I have always loved dogs, but my fondness for them has only grown over the years. My wife and I rescue bully breed dogs and they are simply wonderful family members.
We lost my best buddy Mason last year, a big guy we had rescued while we lived in California. His “sister” Parker, who we adopted in Minnesota, went the year before him.
Of the three dogs we brought with us from California, only Zander is still with us. He is a Staffordshire bull terrier, even though everyone thinks he is a pit bull. Our little girl Dyna, rescued since we have lived in Rockford, is a pit bull and the most precious little doll ever.

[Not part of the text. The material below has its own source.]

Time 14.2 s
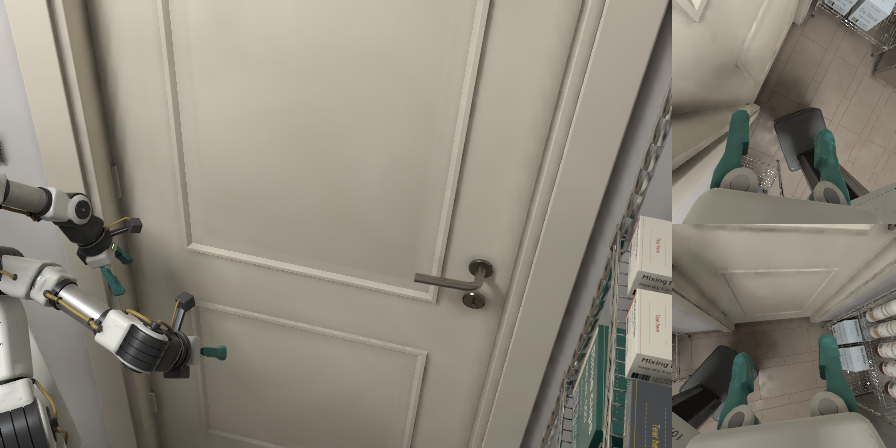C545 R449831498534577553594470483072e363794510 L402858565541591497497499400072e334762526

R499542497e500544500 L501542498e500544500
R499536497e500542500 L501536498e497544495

Zander is a senior dog now, and he certainly has his issues. One of them will be on full display over the next few days as people set off fireworks almost around the clock.
He will be a terrified mess.
Sure, many people love to watch fireworks, but many animals – especially dogs – are scared to the point of not being able to really function once the loud popping starts. Zander is a fun, sweet boy with a great personality. But if he hears a thunderstorm, he tucks his tail, trembles and paces for hours. Fireworks are much the same.
But thunderstorms can't be helped. This time of year we, along with other nervous dog owners, just accept the fact that we will have some sleepless nights as our dogs will be up because they are terribly frightened.
Fireworks, of course, aren't an act of nature. Like many people, I enjoy a good fireworks show and have since I was a kid. Fireworks shows are a traditional part of celebrating July 4 and are great for the entire family.
We stay home on July 4 to make sure our terrified dog doesn't get too destructive and to give him some comfort. We accept that as part of having him in our family.
The problem comes in the weeks after July 4, when people who have purchased fireworks start to randomly have their own displays in their backyard. These impromptu explosions can send neighboring dogs into a panic.
When we lived in Schaumburg, there was a school behind our house. The playground and ball field areas were a popular place for local teens to go out and set off fireworks pretty much all summer. The police did what they could, but it is impossible to keep a watch out 24/7, and we understood that. But that didn't make it any better for scared dogs in the area, including ours. And when we are gone and fireworks go off, Zander can get panicked to the point of hurting himself.
I encourage people to be mindful of those around them when it comes to fireworks. Not everyone wants to hear the loud bangs and pops that come with fireworks for the rest of the summer. Please, go out on the Fourth and enjoy a big display with your family. It can be a ton of fun.
But if you want to set off your own, go to a place not near homes so you don't bother our four-legged friends who don't appreciate the loud popping as much as you do.